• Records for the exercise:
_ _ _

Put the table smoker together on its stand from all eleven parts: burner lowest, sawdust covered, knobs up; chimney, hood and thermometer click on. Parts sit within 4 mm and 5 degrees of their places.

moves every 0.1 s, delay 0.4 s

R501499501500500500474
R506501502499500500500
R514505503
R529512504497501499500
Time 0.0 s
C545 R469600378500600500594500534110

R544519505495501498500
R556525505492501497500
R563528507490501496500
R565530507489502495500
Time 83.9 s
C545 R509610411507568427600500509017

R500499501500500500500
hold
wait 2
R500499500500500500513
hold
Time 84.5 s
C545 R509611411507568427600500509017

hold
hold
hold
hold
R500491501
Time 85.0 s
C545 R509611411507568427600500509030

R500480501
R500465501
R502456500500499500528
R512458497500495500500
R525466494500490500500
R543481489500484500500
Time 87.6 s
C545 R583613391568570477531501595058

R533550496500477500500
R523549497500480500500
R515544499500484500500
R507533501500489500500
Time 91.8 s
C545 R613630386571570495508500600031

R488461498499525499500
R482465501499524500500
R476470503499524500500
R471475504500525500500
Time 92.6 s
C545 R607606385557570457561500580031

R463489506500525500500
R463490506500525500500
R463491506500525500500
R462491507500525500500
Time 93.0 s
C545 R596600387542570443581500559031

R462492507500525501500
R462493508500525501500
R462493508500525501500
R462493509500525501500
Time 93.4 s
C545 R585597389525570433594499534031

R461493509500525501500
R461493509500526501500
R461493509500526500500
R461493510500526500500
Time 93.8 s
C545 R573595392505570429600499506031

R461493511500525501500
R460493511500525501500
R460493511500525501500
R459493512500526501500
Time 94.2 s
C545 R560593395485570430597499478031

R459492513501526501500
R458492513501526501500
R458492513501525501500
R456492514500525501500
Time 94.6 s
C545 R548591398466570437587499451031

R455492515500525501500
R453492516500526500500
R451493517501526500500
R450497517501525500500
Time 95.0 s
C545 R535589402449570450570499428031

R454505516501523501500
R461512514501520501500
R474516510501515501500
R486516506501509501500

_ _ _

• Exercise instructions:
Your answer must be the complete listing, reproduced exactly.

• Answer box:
Put the table smoker together on its stand from all eleven parts: burner lowest, sawdust covered, knobs up; chimney, hood and thermometer click on. Parts sit within 4 mm and 5 degrees of their places.

moves every 0.1 s, delay 0.4 s

R501499501500500500474
R506501502499500500500
R514505503
R529512504497501499500
Time 0.0 s
C545 R469600378500600500594500534110

R544519505495501498500
R556525505492501497500
R563528507490501496500
R565530507489502495500
Time 83.9 s
C545 R509610411507568427600500509017

R500499501500500500500
hold
wait 2
R500499500500500500513
hold
Time 84.5 s
C545 R509611411507568427600500509017

hold
hold
hold
hold
R500491501
Time 85.0 s
C545 R509611411507568427600500509030

R500480501
R500465501
R502456500500499500528
R512458497500495500500
R525466494500490500500
R543481489500484500500
Time 87.6 s
C545 R583613391568570477531501595058

R533550496500477500500
R523549497500480500500
R515544499500484500500
R507533501500489500500
Time 91.8 s
C545 R613630386571570495508500600031

R488461498499525499500
R482465501499524500500
R476470503499524500500
R471475504500525500500
Time 92.6 s
C545 R607606385557570457561500580031

R463489506500525500500
R463490506500525500500
R463491506500525500500
R462491507500525500500
Time 93.0 s
C545 R596600387542570443581500559031

R462492507500525501500
R462493508500525501500
R462493508500525501500
R462493509500525501500
Time 93.4 s
C545 R585597389525570433594499534031

R461493509500525501500
R461493509500526501500
R461493509500526500500
R461493510500526500500
Time 93.8 s
C545 R573595392505570429600499506031

R461493511500525501500
R460493511500525501500
R460493511500525501500
R459493512500526501500
Time 94.2 s
C545 R560593395485570430597499478031

R459492513501526501500
R458492513501526501500
R458492513501525501500
R456492514500525501500
Time 94.6 s
C545 R548591398466570437587499451031

R455492515500525501500
R453492516500526500500
R451493517501526500500
R450497517501525500500
Time 95.0 s
C545 R535589402449570450570499428031

R454505516501523501500
R461512514501520501500
R474516510501515501500
R486516506501509501500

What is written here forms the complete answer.